Font Size:  

“I have to see Marsh tomorrow.” His face darkens. “But I reckon they’ll suspend me.”

“What?” She’s angry for him. “That’s ridiculous.”

“It’s not,” he says. And as she listens, he tells her about last night, the drinking, and Ellie Quinn.

“Oh, Adam,” is all she can think to say. But she doesn’t move from the sofa, from his embrace. If she can help it, she’ll never move again.

“You’re not angry with me? You don’t think I’m …”

“What?”

“A piece of shit.”

She pulls him close. “Listen, whatever’s happened, whatever you do from here, I’ll be with you. I’ll help you. Whatever you need.”

He bends his head down to hers and kisses her forehead slowly, resting his lips on her skin.

“I’ll never leave you,” she says, repeating his words.

“Never?” He grins. “What about your work? Your patients?”

“I’ll coordinate their treatment from here. In my underwear.”

“What about the supermarket? We’ll need to eat.”

“Tesco can deliver. We’ll be fine. I have beer in the fridge. What more could we want?”

She pulls herself up and kisses him. Unlike before, it is slow and simple, and Romilly knows that everything will be all right.

She doesn’t want anything more.

CHAPTER

54

IN THE DEAD of night, Adam wakes. He rolls over to his back and stares at the glow of the nightlight on the ceiling. He realizes he’s missed the stars. When he couldn’t sleep, when a case got stuck or an offender too tricky, he’d lie looking upward at the gently rotating solar system, listening to Romilly’s light breathing.

Because without her, what’s been the point? After their breakup, nothing changed for the better. He stopped looking after himself, didn’t care about his health. Why did it matter? The fear of the cancer was nothing when compared to his more ethereal and sinister foes: self-loathing and loneliness.

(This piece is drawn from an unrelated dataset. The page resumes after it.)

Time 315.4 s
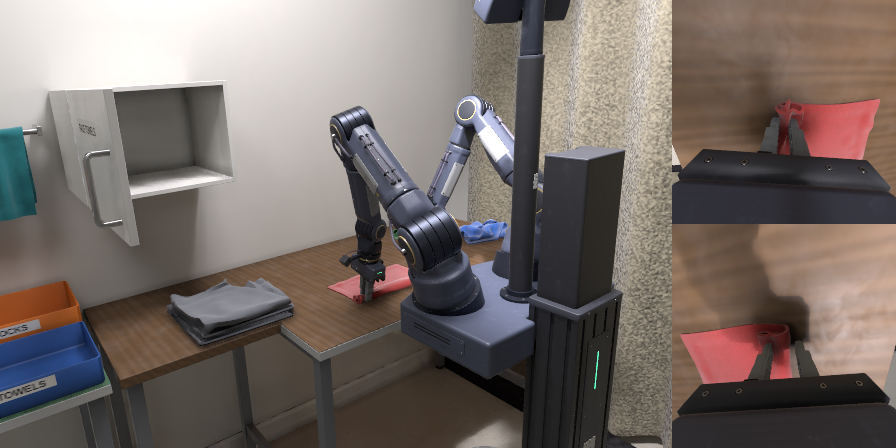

Yet Adam knows he is lying in a bed where another man slept just one night before. He rolls over and looks at her. Romilly is sleeping on her side, facing away from him, and with a finger he gently traces the line of her shoulder. He wonders if she was telling the truth, whether she will leave Phil, come back to him. Whether she’ll take the risk and trust him again.

Would he trust her? The infidelity, that was nothing, not really. It was the excuse, the self-righteous reason for him to walk away. Because he’d been pulling away for months.

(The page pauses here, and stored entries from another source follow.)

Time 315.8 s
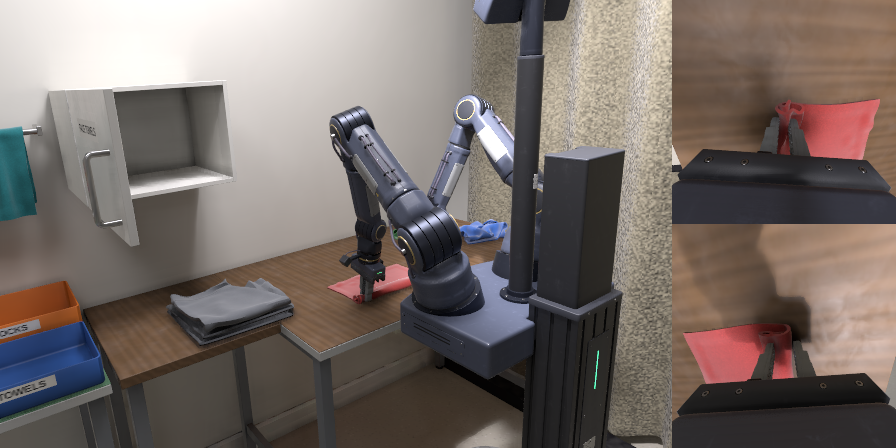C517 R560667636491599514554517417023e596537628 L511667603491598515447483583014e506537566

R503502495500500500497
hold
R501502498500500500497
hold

He’d had the same concerns as Shepherd. He’d felt the same niggle: that she wasn’t telling the truth. And if she was lying about that, what else might she be hiding? It wasn’t conscious, but gradually he felt himself retreating, putting up a barrier to protect himself from the hurt. The same way he had from his parents all those years ago.

The newspapers had talked about genetics, whether evil could be inherent, passed down between generations. Adam never believed the fairy tales, putting faith in hard proof, actions, and consequences. But the fact still remained. Her father was a serial killer.

Romilly always said she didn’t want children. That her career was too important and she didn’t feel maternal—capable even—of being a mother. And that had been okay with Adam. He’d never imagined himself with a family. Not even a wife, until he met Romilly.

Now, lying next to her, feeling so warm and safe and secure, he wonders how honest she had been. Was it that she didn’t want kids, or had she known there was something deep inside of her, in her blood, in her DNA? Something rotten she didn’t want passed down.

Last night he said that he would never leave her, that he would stay forever. And caught up in the moment, her naked body against his, he’d meant it. But now, in the darkness, the endorphins fade. The doubts resurface.

He realizes that nothing has changed. He still doesn’t believe her. He still needs to know what happened. What she knew. All those years ago.